Steve Coogan has said he believes phone hacking took place for “up to 15 years” at the Daily Mirror, Sunday Mirror and Sunday People newspapers.
Coogan made the claim in a statement outside court today after Trinity Mirror agreed to pay him a six-figure sum for damages over 62 news stories the actor claimed had been obtained through unlawful means – including hacking his voicemails.
The Alan Partridge star also said editors and executives at Trinity Mirror, including former chief executive Sly Bailey and ex Daily Mirror editor Piers Morgan had “not yet been subject to proper scrutiny”.
Morgan, now co-presenter of ITV’s Good Morning Britain, was editor of the newspaper from 1995 to 2004.
He said: “It is my belief that hacking at the Mirror’s papers took place for up to 15 years. Journalists at all three papers – the Daily Mirror, the Sunday Mirror and the People – and successive editors hacked the phones of thousands of people, not just celebrities and public figures, but their families and people who just happened to be in the news.
“The way they have behaved is a disgrace to the record of what was a fine newspaper publisher and an insult to the memory of [renowned ex Daily Mirror editorial director] Hugh Cudlipp.”
Mirror Group Newspapers, part of publisher Trinity Mirror, has apologised to Coogan for hacking his phone and for concealing the “unlawful activities” carried out against him until years later.
Coogan said: “Covering up the wrongdoing to stop the truth coming out was even worse. But failure to act on warnings and reports of illegality from at least 2002 onwards has led to the criminal intrusion to the lives of thousands of people and, due to the costs of paying lawyers and damages, jobs of scores of journalists.”

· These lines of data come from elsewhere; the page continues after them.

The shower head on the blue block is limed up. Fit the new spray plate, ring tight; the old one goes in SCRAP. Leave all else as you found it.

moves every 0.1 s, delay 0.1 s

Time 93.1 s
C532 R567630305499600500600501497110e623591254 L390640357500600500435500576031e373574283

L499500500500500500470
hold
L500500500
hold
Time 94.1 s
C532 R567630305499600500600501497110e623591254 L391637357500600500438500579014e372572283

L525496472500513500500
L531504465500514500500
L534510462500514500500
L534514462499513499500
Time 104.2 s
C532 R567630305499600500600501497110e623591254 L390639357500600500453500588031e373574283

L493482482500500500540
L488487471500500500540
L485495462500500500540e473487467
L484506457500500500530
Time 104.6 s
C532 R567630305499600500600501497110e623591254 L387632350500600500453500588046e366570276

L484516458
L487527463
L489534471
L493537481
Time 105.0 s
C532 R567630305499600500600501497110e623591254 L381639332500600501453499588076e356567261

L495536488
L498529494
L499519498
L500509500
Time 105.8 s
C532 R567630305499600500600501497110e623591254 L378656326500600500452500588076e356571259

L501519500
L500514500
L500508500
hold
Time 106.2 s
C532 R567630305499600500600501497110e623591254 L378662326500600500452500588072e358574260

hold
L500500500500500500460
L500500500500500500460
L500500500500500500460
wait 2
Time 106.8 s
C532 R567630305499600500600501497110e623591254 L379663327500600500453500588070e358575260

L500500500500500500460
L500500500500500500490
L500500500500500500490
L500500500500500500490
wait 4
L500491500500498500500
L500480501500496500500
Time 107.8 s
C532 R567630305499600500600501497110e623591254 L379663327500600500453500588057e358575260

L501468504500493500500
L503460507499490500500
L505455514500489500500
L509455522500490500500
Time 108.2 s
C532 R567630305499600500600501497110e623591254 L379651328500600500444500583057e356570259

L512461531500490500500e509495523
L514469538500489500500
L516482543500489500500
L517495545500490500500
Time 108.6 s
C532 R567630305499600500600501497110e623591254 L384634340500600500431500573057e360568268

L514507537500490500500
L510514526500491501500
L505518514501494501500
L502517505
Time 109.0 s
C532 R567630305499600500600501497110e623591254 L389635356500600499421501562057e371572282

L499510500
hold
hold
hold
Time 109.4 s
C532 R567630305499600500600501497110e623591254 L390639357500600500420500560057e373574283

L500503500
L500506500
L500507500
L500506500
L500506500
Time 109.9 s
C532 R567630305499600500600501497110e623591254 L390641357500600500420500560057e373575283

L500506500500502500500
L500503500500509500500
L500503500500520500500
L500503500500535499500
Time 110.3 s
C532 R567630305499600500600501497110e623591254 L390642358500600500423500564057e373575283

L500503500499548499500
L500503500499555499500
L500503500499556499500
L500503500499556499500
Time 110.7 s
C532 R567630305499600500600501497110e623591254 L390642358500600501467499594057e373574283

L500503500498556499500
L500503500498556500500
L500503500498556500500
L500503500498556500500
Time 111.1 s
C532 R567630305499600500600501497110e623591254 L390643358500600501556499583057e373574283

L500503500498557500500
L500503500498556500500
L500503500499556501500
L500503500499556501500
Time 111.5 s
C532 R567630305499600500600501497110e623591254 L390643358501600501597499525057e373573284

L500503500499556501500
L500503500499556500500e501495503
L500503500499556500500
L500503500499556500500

He added: “It’s my view that editors and executives such as Sly Bailey, Piers Morgan, [ex legal director] Paul Vickers, [ex Sunday People editor] Tina Weaver and [ex Daily Mirror editor] Richard Wallace have not yet been subject to proper scrutiny taking into account what has emerged since the first half of the [Leveson] inquiry.
“The second part of the Leveson Inquiry must find out who hacked, who knew about it, who covered it up or turned a blind eye. The Leveson Inquiry must be completed now as the government has promised.”
Coogan said: “I think the fact that some people, according to one judge, were economical with the truth at the Leveson Inquiry should be of great concern to the Government.”
Coogan also said he had pursued his case against Trinity Mirror to help people “who don’t have a public profile”, adding: “It’s very difficult to take on national newspapers because they wield a very huge baton that they are happy to use when it suits them.”